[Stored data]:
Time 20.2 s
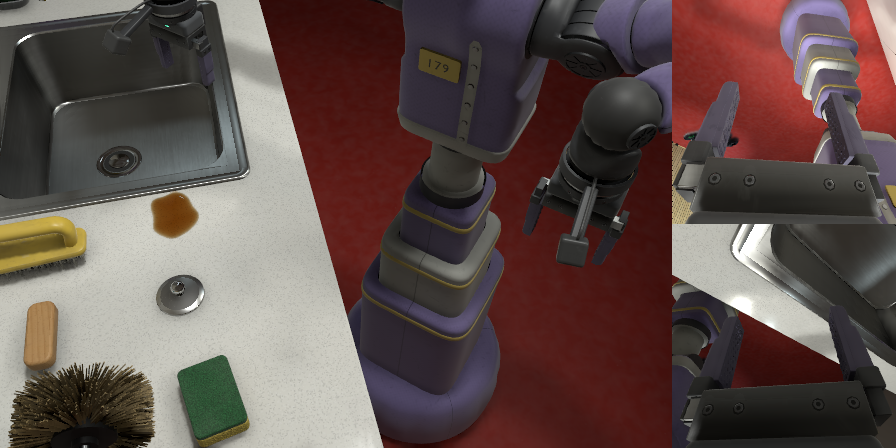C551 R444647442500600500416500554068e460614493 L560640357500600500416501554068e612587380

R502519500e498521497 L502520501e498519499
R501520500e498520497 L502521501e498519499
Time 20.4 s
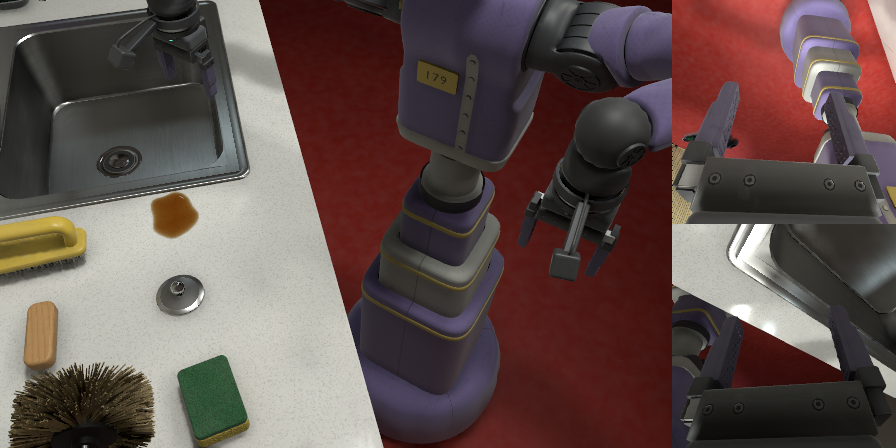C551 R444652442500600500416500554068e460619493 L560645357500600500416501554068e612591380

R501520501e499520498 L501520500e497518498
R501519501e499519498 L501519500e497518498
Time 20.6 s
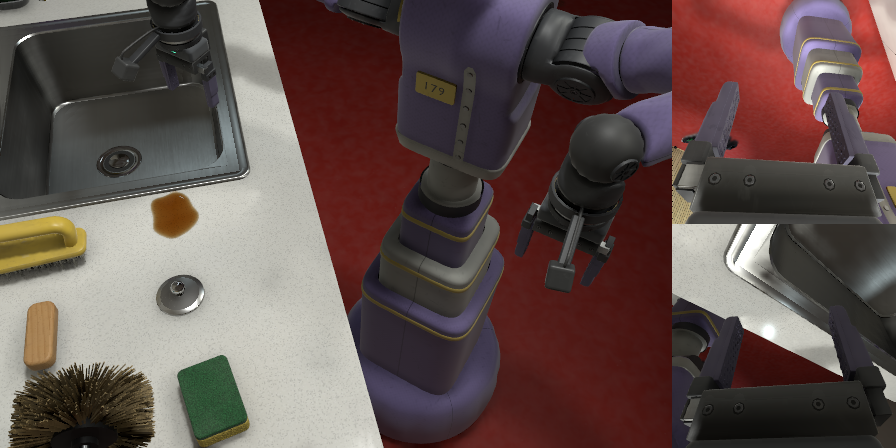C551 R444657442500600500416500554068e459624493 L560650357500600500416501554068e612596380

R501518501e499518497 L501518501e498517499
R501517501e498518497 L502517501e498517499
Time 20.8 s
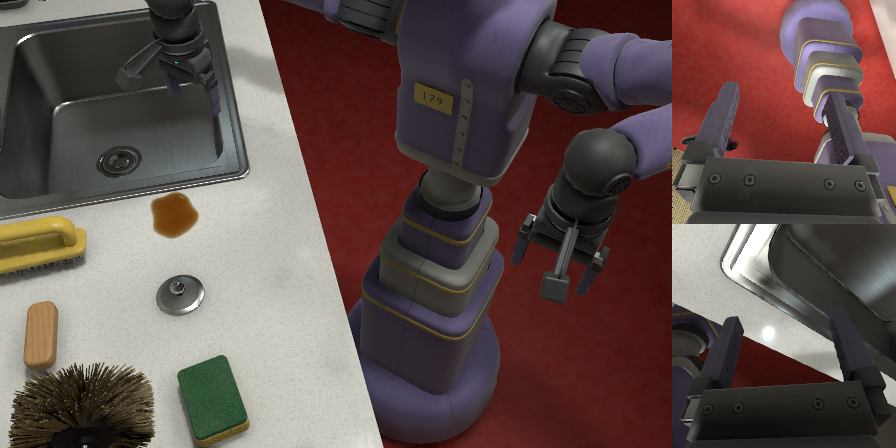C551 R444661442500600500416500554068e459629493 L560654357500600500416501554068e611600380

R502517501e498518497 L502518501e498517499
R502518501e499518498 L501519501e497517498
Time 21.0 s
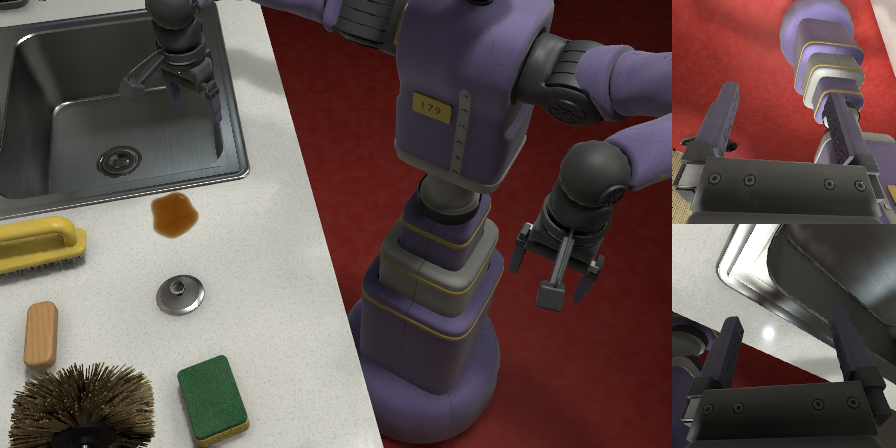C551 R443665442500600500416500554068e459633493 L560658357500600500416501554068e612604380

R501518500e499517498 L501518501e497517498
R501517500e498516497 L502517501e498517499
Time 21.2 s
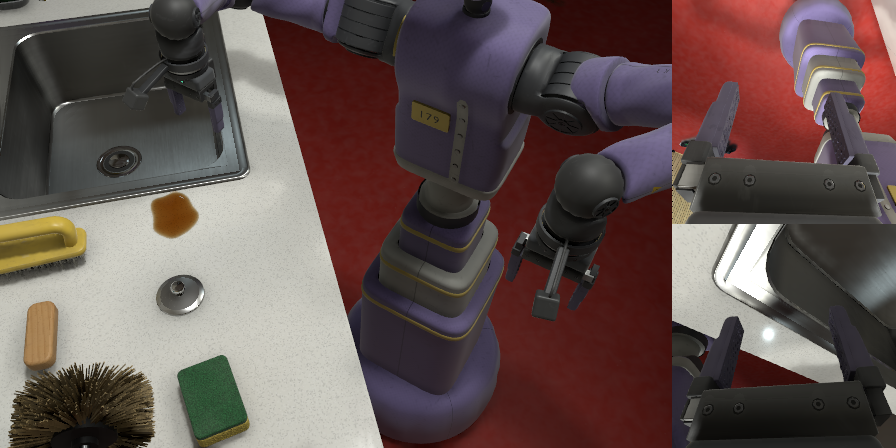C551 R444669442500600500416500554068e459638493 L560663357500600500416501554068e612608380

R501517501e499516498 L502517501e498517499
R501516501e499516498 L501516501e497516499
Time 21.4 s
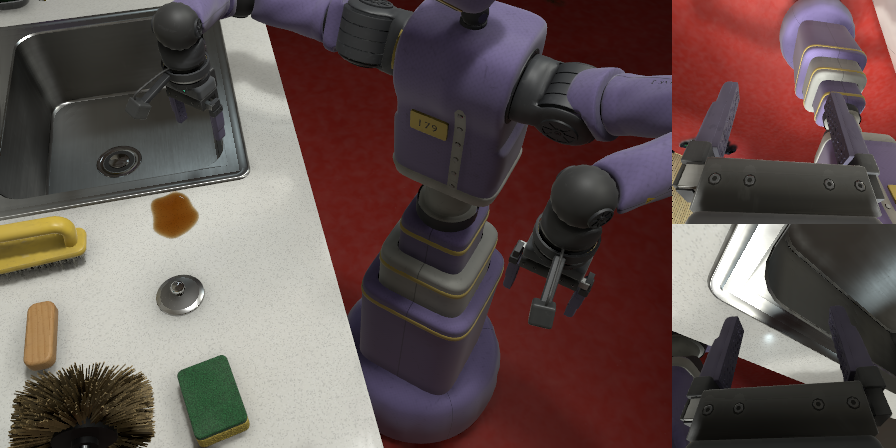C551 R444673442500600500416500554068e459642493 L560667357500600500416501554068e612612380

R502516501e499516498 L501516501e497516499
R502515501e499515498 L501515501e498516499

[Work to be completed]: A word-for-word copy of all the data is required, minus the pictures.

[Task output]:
Time 20.2 s
C551 R444647442500600500416500554068e460614493 L560640357500600500416501554068e612587380

R502519500e498521497 L502520501e498519499
R501520500e498520497 L502521501e498519499
Time 20.4 s
C551 R444652442500600500416500554068e460619493 L560645357500600500416501554068e612591380

R501520501e499520498 L501520500e497518498
R501519501e499519498 L501519500e497518498
Time 20.6 s
C551 R444657442500600500416500554068e459624493 L560650357500600500416501554068e612596380

R501518501e499518497 L501518501e498517499
R501517501e498518497 L502517501e498517499
Time 20.8 s
C551 R444661442500600500416500554068e459629493 L560654357500600500416501554068e611600380

R502517501e498518497 L502518501e498517499
R502518501e499518498 L501519501e497517498
Time 21.0 s
C551 R443665442500600500416500554068e459633493 L560658357500600500416501554068e612604380

R501518500e499517498 L501518501e497517498
R501517500e498516497 L502517501e498517499
Time 21.2 s
C551 R444669442500600500416500554068e459638493 L560663357500600500416501554068e612608380

R501517501e499516498 L502517501e498517499
R501516501e499516498 L501516501e497516499
Time 21.4 s
C551 R444673442500600500416500554068e459642493 L560667357500600500416501554068e612612380

R502516501e499516498 L501516501e497516499
R502515501e499515498 L501515501e498516499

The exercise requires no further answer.